家庭や支援者にできること|感覚を育てるアプローチ
感覚のズレは「発達障害」の有無に関係なく、誰にでもあります。
その子の“感じ方”を知り、それに合った働きかけをすることで、体育の「しんどさ」は軽減できます。
● 視覚×動作の遊び
- ゆっくり転がってくるボールをよける・キャッチする
- カラフルな的あてゲームで視点の移動をうながす
● 前庭×リズム
- スキップやケンケン、ゆらゆらジャンプなどの“揺れ遊び”
- 音楽に合わせて体を揺らすダンスごっこ
● 固有感覚×安心感
- クッションを押す・引くなどの重さを使った遊び
- 引っぱる・投げる・持ち上げるで「力の加減」を覚える
家庭でもできる「感覚の育て直し」が、学校での不安を和らげることに繋がります。
🧑⚕️みっちゃん先生のまなざし|「できるようにする」より、「安心して動ける」環境を
「体育が苦手」な子どもに、まず伝えたいのは「そのままで大丈夫だよ」という安心感です。
苦手には、必ず“背景”があります。
とくに感覚統合の視点で見ると、「本人の努力不足」ではないことがたくさんある。
私は、**「がんばらせる」より「感じ方を知る」**ことを大切にしています。
そして、「できない日があってもいい」と思える、そんな体育との関わり方を、家庭や学校の中に広げていきたいと願っています。

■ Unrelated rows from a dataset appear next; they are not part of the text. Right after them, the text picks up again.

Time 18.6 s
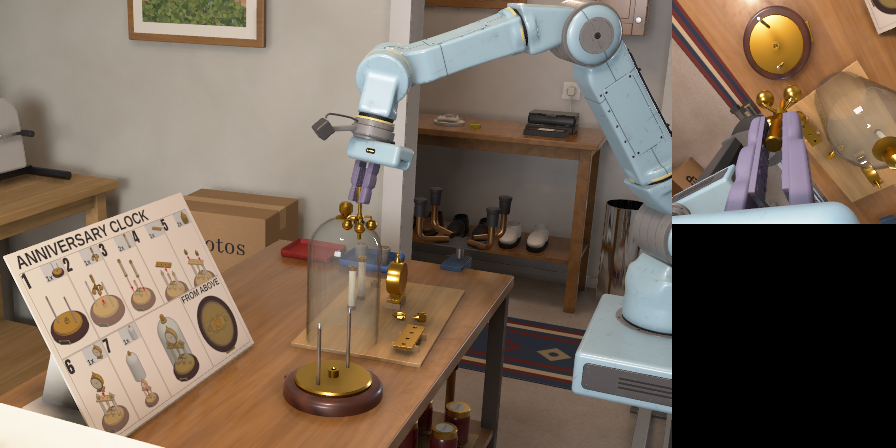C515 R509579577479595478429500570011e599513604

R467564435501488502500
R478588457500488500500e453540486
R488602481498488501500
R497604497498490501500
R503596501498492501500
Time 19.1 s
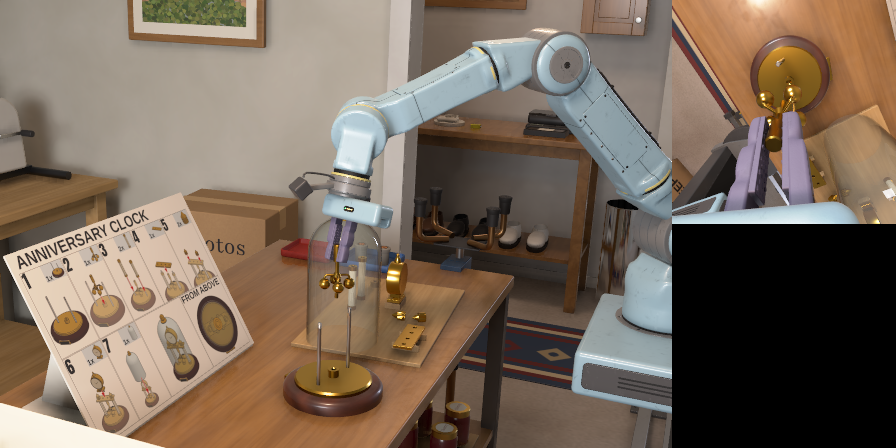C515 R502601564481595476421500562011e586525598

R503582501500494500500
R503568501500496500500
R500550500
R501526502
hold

まとめ|苦手の理由を「見えない感覚」から捉え直すことの大切さ
体育でしんどさを抱える子どもには、**“できるようにする支援”ではなく、“感じる力を育てる視点”**が必要です。
「がんばれ」だけで乗り越えられない感覚の壁。
その存在に気づくだけでも、関わり方は変わります。
子どもたちが「体育って、ちょっと楽しいかも」と思える日が増えますように。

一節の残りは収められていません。